Canadian headline inflation decelerated as expected last month, but the underlying price indicators followed most closely by the Bank of Canada remained surprisingly sticky, arguably making a back-to-back rate cut at the central bank’s July meeting marginally less likely.
Data released by Statistics Canada this morning showed the Consumer Price Index decelerating to 2.7 percent on a year-over-year basis in June, down from the 2.9 percent increase recorded in May and matching consensus expectations. On a month-over-month basis, prices fell -0.1 percent.
As has been the case since the Bank of Canada began raising interest rates, shelter costs did the heavy lifting, rising 6.2 percentage points from the previous year, and overall services inflation accelerated to 4.8 percent from the previous month’s 4.6-percent gain.
Core inflation, computed as the average of the two price measures now preferred by the Bank of Canada (trim and median), increased 2.75 percent over the same period last year, down from a revised 2.8 percent average in the prior month. The older “CPI-X” measure, which excludes eight of the most volatile components (fruit, vegetables, gasoline, fuel oil, natural gas, mortgage interest, inter-city transportation and tobacco products) as well as the effect of changes in indirect taxes on the remaining components, climbed 1.9 percent over last year, up from 1.8 percent previously, and accelerating on a three-month average basis. Core measures strip out highly-volatile categories, and are often used to develop a better understanding of price pressures in the underlying economy.
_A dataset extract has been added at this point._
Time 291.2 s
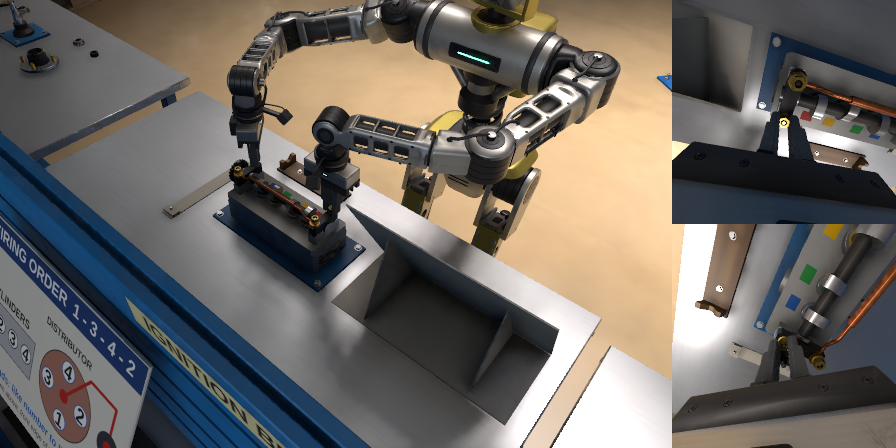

Swap-implied odds on a rate cut at next week’s Bank of Canada meeting are firming, generating losses in the Canadian dollar. We’re not sure this move can be sustained, given the acceleration in underlying price pressures found below the headline numbers in today’s report. September still looks like the most probable juncture at which policymakers might be comfortable in easing policy further. However, as previously suggested, this is not a strong conviction call: the economy remains weak, inflation expectations have fallen dramatically, and Bank officials appear to be operating with a dovish bias.
South of the border, US retail spending again smashed forecasts last month, suggesting that high borrowing costs and slowing real income gains are failing to take a toll on underlying consumer demand. According to figures published by the Census Bureau this morning, so-called “control group” retail sales sales – with gasoline, cars, food services, and building materials excluded – jumped 0.9 percent in June, roundly topping forecasts set at 0.2 percent.
Total receipts at retail stores, online sellers and restaurants remained essentially unchanged on a month-over-month basis in the month – largely due to a -2 percent loss in motor vehicle sales after a devastating cyber attack – but were up 2.3 percent over a year prior. Markets were expecting a -0.3 percent monthly headline loss.
Treasury yields are rising across the curve, and the dollar is climbing as traders modestly lower the odds on a rate cut at the Federal Reserve’s September meeting. This could prove short-lived: with multiple inflation prints and a number of labour market indicators set to drop before the decision, market participants should remain wary of overreaction.